On Thu, Oct 05, 2023 at 08:51:40AM -0400, Robert Haas wrote:
> On Thu, Oct 5, 2023 at 6:25 AM Nazir Bilal Yavuz <byavuz81@gmail.com> wrote:
>> What do you think about the second patch, counting extend calls'
>> timings in blk_write_time? In my opinion if something increments
>> {shared|local}_blks_written, then it needs to be counted in
>> blk_write_time too. I am not sure why it is decided like that.
>
> I agree that an extend should be counted the same way as a write. But
> I'm suspicious that here too we have confusion about whether
> blk_write_time is supposed to be covering shared buffers and local
> buffers or just shared buffers.

Agreed.

In ~14, as far as I can see blk_write_time is only incremented for
shared buffers.  FWIW, I agree that we should improve these stats for
local buffers but I am not on board with a solution where we'd use the
same counter for local and shared buffers while we've historically
only counted the former, because that could confuse existing
monitoring queries.  It seems to me that the right solution is to do
the same separation as temp blocks with two separate counters, without
a backpatch.  I'd like to go as far as renaming blk_read_time and
blk_write_time to respectively shared_blk_read_time and
shared_blk_write_time to know exactly what the type of block dealt
with is when querying this data, particularly for pg_stat_statements's
sake.
--
Michael

Attachment
Hi,

On Tue, 10 Oct 2023 at 03:54, Michael Paquier <michael@paquier.xyz> wrote:
>
> In ~14, as far as I can see blk_write_time is only incremented for
> shared buffers.  FWIW, I agree that we should improve these stats for
> local buffers but I am not on board with a solution where we'd use the
> same counter for local and shared buffers while we've historically
> only counted the former, because that could confuse existing
> monitoring queries.  It seems to me that the right solution is to do
> the same separation as temp blocks with two separate counters, without
> a backpatch.  I'd like to go as far as renaming blk_read_time and
> blk_write_time to respectively shared_blk_read_time and
> shared_blk_write_time to know exactly what the type of block dealt
> with is when querying this data, particularly for pg_stat_statements's
> sake.

Yes, that could be a better solution. Also, having more detailed stats
for shared and local buffers is helpful. I updated patches in line
with that:

0001: Counts extends same way as a write.
0002: Rename blk_{read|write}_time as shared_blk_{read|write}_time.
0003: Add new local_blk_{read|write}_time variables.

Regards,
Nazir Bilal Yavuz
Microsoft

Attachment
On Mon, Oct 16, 2023 at 01:07:07PM +0300, Nazir Bilal Yavuz wrote:
> Yes, that could be a better solution. Also, having more detailed stats
> for shared and local buffers is helpful. I updated patches in line
> with that:
>
> 0001: Counts extends same way as a write.
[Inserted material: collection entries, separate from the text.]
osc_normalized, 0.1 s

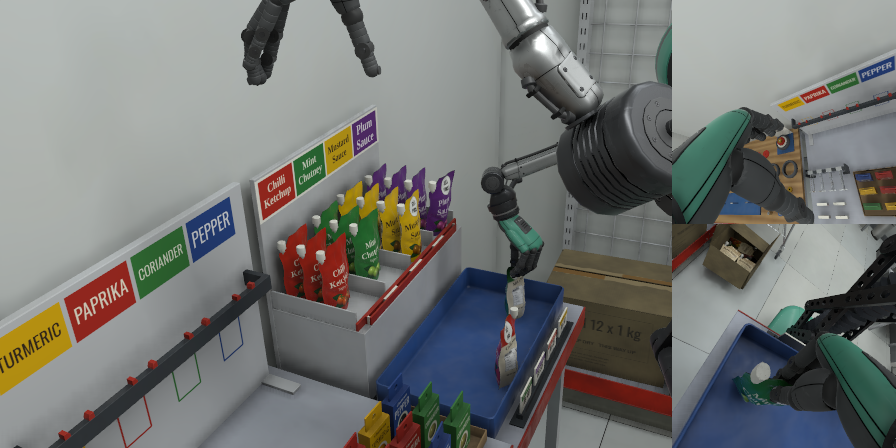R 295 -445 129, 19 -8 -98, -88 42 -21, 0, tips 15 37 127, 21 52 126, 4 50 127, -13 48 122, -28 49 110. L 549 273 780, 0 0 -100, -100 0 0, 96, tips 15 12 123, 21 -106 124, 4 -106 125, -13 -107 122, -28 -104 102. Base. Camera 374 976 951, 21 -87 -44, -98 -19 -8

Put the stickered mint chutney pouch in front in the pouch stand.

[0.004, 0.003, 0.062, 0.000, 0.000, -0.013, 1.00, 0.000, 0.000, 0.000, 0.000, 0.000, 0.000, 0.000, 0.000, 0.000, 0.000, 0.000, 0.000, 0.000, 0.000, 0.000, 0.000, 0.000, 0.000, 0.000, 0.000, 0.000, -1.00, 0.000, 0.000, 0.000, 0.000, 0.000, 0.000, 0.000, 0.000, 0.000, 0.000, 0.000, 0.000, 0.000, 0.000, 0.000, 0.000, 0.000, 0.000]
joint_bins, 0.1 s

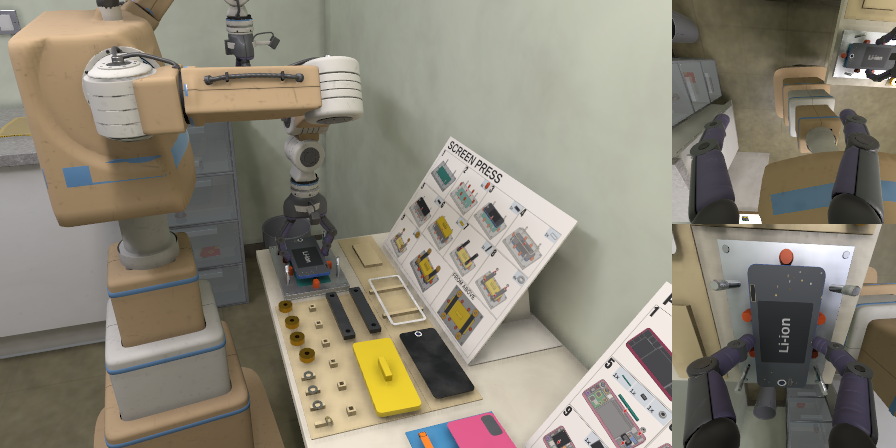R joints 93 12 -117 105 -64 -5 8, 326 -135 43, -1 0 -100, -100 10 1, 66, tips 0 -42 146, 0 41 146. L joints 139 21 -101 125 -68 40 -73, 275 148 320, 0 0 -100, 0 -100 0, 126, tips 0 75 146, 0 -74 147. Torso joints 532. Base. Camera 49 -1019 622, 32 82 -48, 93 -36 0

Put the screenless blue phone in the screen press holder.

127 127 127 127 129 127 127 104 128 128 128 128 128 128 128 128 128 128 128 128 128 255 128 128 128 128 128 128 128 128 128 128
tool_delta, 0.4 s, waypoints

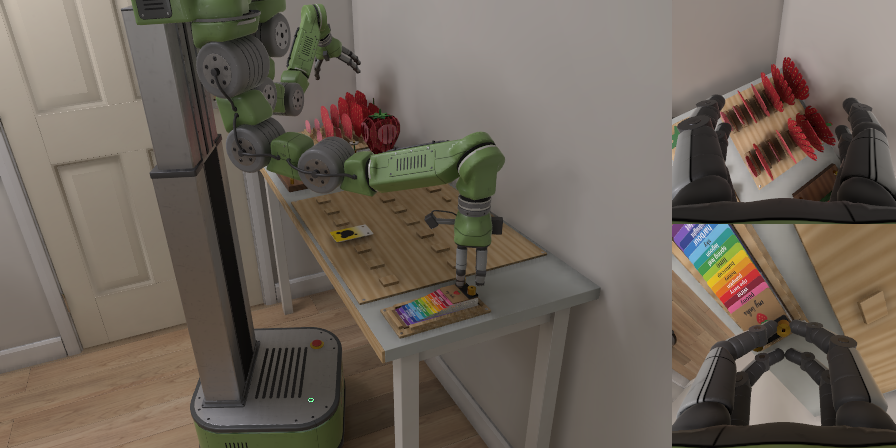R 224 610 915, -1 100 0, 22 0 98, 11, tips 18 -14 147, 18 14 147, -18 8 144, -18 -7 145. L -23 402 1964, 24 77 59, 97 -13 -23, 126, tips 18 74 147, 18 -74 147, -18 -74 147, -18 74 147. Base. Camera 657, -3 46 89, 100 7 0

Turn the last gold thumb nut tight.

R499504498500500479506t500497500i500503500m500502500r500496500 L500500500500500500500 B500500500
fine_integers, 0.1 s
It can change existing query results on an already-released branch,
but we already count the number of blocks when doing a relation
extension, so counting the write time is something I'd rather fix in
v16.  If you have any objections, let me know.

> 0002: Rename blk_{read|write}_time as shared_blk_{read|write}_time.
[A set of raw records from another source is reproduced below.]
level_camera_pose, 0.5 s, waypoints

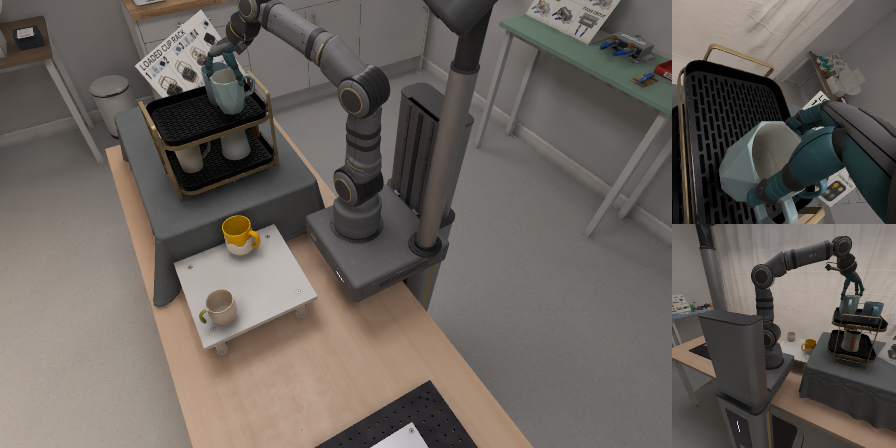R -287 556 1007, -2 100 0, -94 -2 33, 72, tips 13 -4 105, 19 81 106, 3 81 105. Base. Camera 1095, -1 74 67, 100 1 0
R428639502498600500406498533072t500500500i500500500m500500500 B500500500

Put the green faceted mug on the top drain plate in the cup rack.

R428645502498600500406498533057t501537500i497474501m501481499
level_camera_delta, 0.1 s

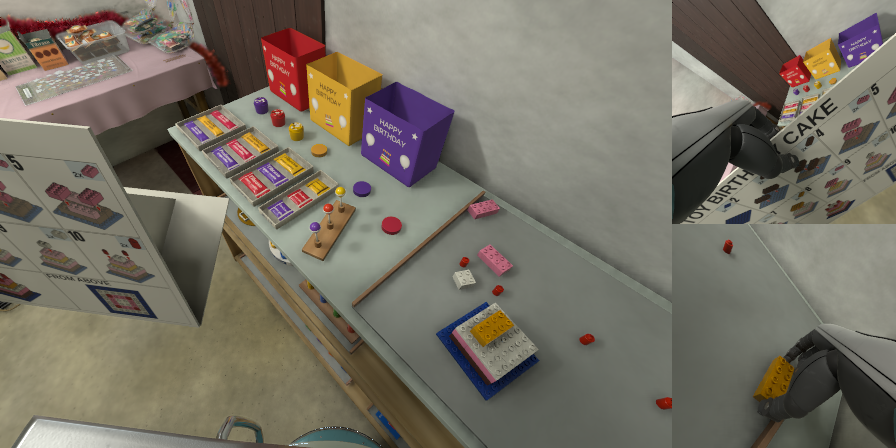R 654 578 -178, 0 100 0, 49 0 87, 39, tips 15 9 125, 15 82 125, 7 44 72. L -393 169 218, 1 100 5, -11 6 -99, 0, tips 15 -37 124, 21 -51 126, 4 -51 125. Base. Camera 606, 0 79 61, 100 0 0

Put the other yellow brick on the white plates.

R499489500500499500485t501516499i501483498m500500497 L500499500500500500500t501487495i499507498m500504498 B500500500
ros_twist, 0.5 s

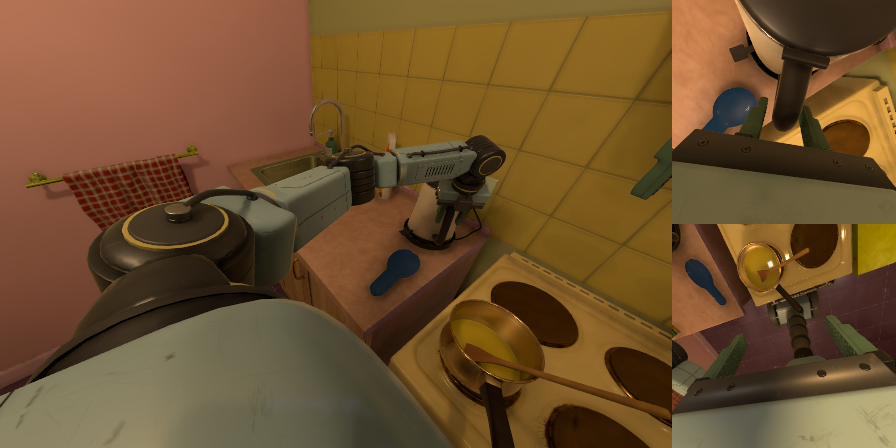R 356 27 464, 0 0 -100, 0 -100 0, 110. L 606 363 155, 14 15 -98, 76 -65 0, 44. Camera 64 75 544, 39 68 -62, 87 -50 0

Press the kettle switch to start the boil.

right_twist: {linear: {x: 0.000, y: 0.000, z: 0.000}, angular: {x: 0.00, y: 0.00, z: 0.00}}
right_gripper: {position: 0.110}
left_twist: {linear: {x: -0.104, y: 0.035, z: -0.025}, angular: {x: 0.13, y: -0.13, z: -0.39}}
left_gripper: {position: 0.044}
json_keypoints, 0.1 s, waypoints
Note that `git diff --check` complains here.

--- a/contrib/pg_stat_statements/pg_stat_statements--1.1--1.2.sql
+++ b/contrib/pg_stat_statements/pg_stat_statements--1.1--1.2.sql
@@ -30,8 +30,8 @@ CREATE FUNCTION pg_stat_statements(IN showtext boolean,
     OUT local_blks_written int8,
     OUT temp_blks_read int8,
     OUT temp_blks_written int8,
-    OUT blk_read_time float8,
-    OUT blk_write_time float8
+    OUT shared_blk_read_time float8,
+    OUT shared_blk_write_time float8

Doing that in an extension upgrade script is incorrect.  These should
not be touched.

-     Total time the statement spent reading data file blocks, in milliseconds
+     Total time the statement spent reading shared data file blocks, in milliseconds

Or just shared blocks?  That's what we use elsewhere for
pg_stat_statements.  "shared data file blocks" sounds a bit confusing
for relation file blocks read/written from/to shared buffers.

> 0003: Add new local_blk_{read|write}_time variables.
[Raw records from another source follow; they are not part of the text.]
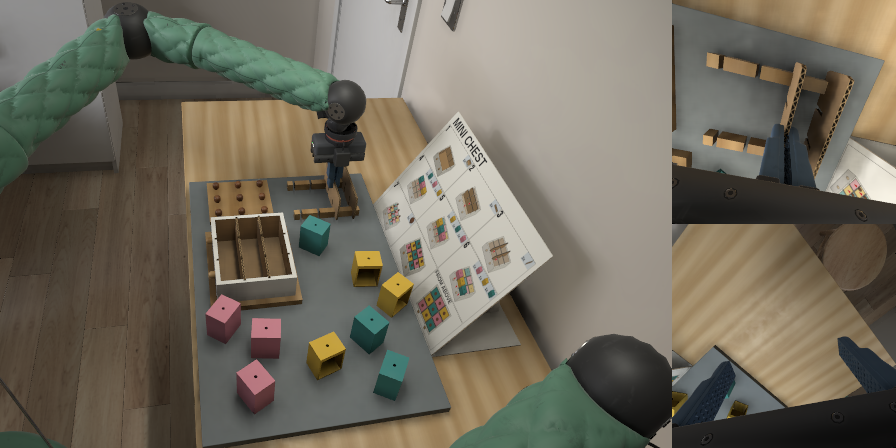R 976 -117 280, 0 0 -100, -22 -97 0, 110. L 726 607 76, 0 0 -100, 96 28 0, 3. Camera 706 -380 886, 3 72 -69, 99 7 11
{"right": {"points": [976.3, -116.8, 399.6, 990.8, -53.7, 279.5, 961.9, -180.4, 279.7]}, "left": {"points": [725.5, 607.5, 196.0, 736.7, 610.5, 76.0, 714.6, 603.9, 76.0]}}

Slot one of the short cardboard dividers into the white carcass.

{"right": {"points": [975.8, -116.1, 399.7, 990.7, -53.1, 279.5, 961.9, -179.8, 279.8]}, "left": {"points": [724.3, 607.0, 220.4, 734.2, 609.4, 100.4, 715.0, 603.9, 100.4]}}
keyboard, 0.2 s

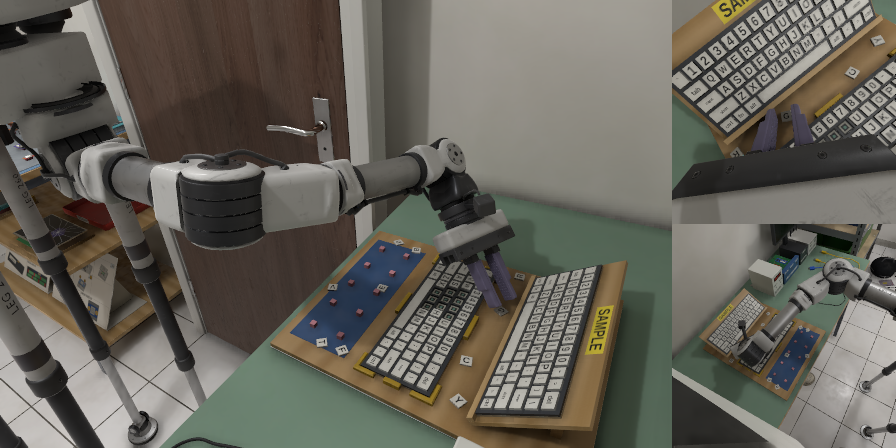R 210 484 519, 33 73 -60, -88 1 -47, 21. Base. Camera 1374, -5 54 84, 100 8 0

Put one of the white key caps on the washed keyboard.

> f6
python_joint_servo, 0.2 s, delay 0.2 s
 DATA = pg_stat_statements--1.4.sql \
+       pg_stat_statements--1.11--1.12.sql \
        pg_stat_statements--1.10--1.11.sql \

There is no need to bump again pg_stat_statements, as it has already
been bumped to 1.11 on HEAD per the recent commit 5a3423ad8ee1 from
Daniel.  So the new changes can just be added to 1.11.
--
Michael

Attachment
Hi,

Thanks for the review!

On Tue, 17 Oct 2023 at 11:40, Michael Paquier <michael@paquier.xyz> wrote:
>
> On Mon, Oct 16, 2023 at 01:07:07PM +0300, Nazir Bilal Yavuz wrote:
> > Yes, that could be a better solution. Also, having more detailed stats
> > for shared and local buffers is helpful. I updated patches in line
> > with that:
> >
> > 0001: Counts extends same way as a write.
>
> It can change existing query results on an already-released branch,
> but we already count the number of blocks when doing a relation
> extension, so counting the write time is something I'd rather fix in
> v16.  If you have any objections, let me know.

I agree.

>
> > 0002: Rename blk_{read|write}_time as shared_blk_{read|write}_time.
>
> Note that `git diff --check` complains here.
>
> --- a/contrib/pg_stat_statements/pg_stat_statements--1.1--1.2.sql
> +++ b/contrib/pg_stat_statements/pg_stat_statements--1.1--1.2.sql
> @@ -30,8 +30,8 @@ CREATE FUNCTION pg_stat_statements(IN showtext boolean,
>      OUT local_blks_written int8,
>      OUT temp_blks_read int8,
>      OUT temp_blks_written int8,
> -    OUT blk_read_time float8,
> -    OUT blk_write_time float8
> +    OUT shared_blk_read_time float8,
> +    OUT shared_blk_write_time float8
>
> Doing that in an extension upgrade script is incorrect.  These should
> not be touched.
>
> -     Total time the statement spent reading data file blocks, in milliseconds
> +     Total time the statement spent reading shared data file blocks, in milliseconds
>
> Or just shared blocks?  That's what we use elsewhere for
> pg_stat_statements.  "shared data file blocks" sounds a bit confusing
> for relation file blocks read/written from/to shared buffers.
>
> > 0003: Add new local_blk_{read|write}_time variables.
>
>  DATA = pg_stat_statements--1.4.sql \
> +       pg_stat_statements--1.11--1.12.sql \
>         pg_stat_statements--1.10--1.11.sql \
>
> There is no need to bump again pg_stat_statements, as it has already
> been bumped to 1.11 on HEAD per the recent commit 5a3423ad8ee1 from
> Daniel.  So the new changes can just be added to 1.11.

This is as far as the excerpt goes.